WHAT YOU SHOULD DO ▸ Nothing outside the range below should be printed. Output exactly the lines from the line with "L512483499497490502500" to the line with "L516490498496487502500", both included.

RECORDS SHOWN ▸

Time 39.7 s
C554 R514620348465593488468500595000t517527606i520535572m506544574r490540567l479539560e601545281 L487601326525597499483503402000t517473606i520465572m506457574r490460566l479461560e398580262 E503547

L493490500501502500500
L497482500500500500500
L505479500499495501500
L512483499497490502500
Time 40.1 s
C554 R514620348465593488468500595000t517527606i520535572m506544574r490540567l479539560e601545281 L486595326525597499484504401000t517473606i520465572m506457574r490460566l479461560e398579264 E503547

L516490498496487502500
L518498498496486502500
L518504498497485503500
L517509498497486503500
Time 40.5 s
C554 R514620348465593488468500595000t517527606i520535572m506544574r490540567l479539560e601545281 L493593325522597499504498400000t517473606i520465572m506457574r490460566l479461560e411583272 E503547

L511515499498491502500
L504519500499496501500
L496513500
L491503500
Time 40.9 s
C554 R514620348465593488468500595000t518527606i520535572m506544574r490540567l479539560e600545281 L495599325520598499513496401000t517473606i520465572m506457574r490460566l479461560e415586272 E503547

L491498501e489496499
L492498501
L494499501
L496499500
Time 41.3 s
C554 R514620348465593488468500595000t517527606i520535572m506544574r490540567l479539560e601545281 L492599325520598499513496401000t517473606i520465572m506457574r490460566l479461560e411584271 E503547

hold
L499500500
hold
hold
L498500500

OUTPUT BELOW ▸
L512483499497490502500
Time 40.1 s
C554 R514620348465593488468500595000t517527606i520535572m506544574r490540567l479539560e601545281 L486595326525597499484504401000t517473606i520465572m506457574r490460566l479461560e398579264 E503547

L516490498496487502500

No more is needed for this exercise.